Council planning officers had recommended councillors last week finally granted planning permission, with conditions restricting it to day-time use (7.30am to 6pm) and the entrance being relocated to minimise disturbance to neighbours – but the cafe withdrew its application at the last minute.

Public objections included one complaint that there was a “risk that this application will raise aspersions of special treatment or influence as the owner is a Coventry Councillor.”


The council’s Register of Members’ Interests for Coun Ali includes the Ginger Orange and Village Cafe premises among 18 sites for which he declared a ‘beneficial interest’. They include others restaurant and takeaway premises around the city.
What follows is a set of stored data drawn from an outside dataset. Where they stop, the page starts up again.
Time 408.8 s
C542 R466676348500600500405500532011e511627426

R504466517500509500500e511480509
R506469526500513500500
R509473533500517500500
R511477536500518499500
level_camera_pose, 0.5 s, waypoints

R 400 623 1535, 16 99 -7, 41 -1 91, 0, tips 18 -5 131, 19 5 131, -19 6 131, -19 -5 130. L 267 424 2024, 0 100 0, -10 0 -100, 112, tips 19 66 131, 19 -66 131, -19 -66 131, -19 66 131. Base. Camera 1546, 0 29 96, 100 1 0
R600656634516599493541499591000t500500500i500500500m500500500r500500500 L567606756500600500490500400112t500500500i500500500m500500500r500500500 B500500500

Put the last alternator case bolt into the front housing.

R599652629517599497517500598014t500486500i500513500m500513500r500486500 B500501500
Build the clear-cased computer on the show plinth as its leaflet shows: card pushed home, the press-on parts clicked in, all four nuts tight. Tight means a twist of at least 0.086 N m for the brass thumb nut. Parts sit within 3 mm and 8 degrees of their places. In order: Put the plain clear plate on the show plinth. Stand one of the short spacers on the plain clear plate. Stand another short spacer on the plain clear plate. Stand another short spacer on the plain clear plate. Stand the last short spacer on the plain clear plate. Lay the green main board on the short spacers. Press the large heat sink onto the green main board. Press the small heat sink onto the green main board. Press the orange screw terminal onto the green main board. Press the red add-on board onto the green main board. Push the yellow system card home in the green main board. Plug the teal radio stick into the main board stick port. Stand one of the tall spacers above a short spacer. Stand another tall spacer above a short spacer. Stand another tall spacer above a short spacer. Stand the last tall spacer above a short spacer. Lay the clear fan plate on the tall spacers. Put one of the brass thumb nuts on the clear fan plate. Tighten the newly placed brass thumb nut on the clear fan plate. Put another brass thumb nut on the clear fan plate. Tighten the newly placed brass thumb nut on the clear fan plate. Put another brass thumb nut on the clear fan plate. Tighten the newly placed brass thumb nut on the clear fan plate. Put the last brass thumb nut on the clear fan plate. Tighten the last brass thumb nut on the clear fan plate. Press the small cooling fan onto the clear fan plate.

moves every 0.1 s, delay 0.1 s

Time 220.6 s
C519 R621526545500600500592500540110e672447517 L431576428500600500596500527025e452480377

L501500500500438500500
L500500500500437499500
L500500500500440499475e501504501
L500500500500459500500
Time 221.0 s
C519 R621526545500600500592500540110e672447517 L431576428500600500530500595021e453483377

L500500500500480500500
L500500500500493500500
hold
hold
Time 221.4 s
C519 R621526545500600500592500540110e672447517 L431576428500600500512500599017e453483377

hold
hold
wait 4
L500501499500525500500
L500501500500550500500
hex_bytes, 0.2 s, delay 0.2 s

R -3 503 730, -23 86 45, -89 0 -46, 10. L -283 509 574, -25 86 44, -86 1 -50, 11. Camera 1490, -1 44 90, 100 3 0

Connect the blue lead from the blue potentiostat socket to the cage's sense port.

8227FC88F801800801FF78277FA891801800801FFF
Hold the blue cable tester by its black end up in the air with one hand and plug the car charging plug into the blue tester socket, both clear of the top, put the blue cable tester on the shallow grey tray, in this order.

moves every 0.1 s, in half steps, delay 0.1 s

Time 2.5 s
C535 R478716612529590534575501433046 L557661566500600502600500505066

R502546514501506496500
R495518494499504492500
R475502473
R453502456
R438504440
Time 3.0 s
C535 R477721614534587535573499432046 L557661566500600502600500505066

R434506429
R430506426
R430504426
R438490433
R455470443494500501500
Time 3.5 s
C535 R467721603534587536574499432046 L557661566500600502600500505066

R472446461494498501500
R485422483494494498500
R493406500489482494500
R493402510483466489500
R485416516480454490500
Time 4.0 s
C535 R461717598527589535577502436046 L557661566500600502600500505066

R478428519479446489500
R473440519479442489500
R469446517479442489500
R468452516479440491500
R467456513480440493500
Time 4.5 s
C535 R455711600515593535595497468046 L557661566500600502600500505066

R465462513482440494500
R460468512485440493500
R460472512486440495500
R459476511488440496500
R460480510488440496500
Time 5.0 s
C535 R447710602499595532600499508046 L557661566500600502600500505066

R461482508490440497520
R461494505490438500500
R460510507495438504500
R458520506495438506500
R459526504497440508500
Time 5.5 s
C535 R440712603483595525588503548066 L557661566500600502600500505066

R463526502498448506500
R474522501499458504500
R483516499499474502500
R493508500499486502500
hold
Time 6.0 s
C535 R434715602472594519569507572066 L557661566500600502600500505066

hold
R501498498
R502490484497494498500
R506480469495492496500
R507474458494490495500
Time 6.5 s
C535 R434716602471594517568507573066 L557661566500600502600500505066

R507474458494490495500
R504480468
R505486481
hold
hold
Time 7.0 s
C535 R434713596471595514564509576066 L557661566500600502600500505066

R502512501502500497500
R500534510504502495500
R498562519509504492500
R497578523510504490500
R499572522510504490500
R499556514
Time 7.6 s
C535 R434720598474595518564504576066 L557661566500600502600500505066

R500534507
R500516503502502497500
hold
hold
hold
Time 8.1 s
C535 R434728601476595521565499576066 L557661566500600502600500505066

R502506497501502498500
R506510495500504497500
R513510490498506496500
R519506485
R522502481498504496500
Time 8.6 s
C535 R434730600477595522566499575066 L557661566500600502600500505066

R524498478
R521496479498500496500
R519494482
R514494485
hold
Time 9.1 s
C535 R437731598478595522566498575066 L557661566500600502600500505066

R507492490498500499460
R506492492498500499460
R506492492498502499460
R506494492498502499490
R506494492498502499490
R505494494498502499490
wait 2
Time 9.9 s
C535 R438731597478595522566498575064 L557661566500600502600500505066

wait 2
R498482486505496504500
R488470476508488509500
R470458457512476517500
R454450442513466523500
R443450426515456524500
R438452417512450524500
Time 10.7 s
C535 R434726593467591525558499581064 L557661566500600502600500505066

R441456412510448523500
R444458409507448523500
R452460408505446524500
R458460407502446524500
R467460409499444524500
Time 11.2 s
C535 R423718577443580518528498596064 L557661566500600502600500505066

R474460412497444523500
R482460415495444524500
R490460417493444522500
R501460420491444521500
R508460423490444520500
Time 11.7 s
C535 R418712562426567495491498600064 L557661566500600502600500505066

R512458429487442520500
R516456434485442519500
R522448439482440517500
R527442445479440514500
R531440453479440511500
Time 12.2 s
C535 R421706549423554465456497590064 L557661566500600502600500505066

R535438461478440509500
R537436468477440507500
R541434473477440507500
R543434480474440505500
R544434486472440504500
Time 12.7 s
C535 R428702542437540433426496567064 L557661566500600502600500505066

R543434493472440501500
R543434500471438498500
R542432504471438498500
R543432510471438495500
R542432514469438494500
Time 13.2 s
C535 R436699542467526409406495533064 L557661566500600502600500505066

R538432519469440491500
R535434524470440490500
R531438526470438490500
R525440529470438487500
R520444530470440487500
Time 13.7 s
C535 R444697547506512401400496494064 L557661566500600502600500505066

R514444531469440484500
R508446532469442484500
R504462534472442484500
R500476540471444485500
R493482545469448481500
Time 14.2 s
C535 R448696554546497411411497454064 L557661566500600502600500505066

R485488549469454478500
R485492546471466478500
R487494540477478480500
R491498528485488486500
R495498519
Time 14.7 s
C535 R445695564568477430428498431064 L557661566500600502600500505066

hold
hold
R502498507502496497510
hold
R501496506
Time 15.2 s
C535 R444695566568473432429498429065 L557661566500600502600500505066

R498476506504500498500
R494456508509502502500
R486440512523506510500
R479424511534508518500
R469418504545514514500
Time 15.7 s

Councillors privately decided last Thursday (August 4) to serve an enforcement notice on Village Cafe to stop trading within two months, and remove all goods and equipment, due to the planning breaches.

Ginger Orange has been given one month to stop hot food takeaways and deliveries for planning breaches on highway safety grounds and disturbance to residents.

Failure to comply with an enforcement notice is illegal. Further applications and appeals could follow.

Coun Ali, an award-winning restaurateur, was elected as Labour councillor for Cheylesmore in May and has long been involved with Coventry Labour Party.

He owned the Rupali Indian restaurant in Tile Hill in the 1990s before opening the MYO restaurant upstairs at the high-profile grade 11-listed old fire station building in Millennium Place, city centre, before its closure in 2010.

The Village Cafe’s previous planning applications were refused because of council planners’ concerns about changing the use of the former butcher’s shop to ‘mixed use’ (cafe and hot food takeaway)’.

Council planners had refused on road safety concerns over the nearby Tanners Lane/Banners Lane/Tile Hill Lane junction not later shared by appeal inspectors; and concerns about disturbance to residents from early morning use and night-time takeaway use later upheld by the inspectors.

The latest application for which council planning officers were recommending approval last week sought permission for takeaway use, and a cafe between 7.30am and 6pm, with shorter weekend opening.

Yet the cafe’s Facebook site this week advertised opening hours from 6am for ‘full English breakfast served all day seven days a week’.

The application was withdrawn after officers sought more conditions and advised councillors the cafe had said it would only move the entrance if it got late night opening – despite appeal inspectors’ ruling.

Another party was refused planning permission for an Italian restaurant at 50 Kenpas Highway in 2009 before Ginger Orange opened about a year ago. Land Registry documents show Coun Ali has owned the site since 2007.

Coun Ali said that, as ‘landlord’, he was “working with the tenants and council officers to try and resolve the issues.”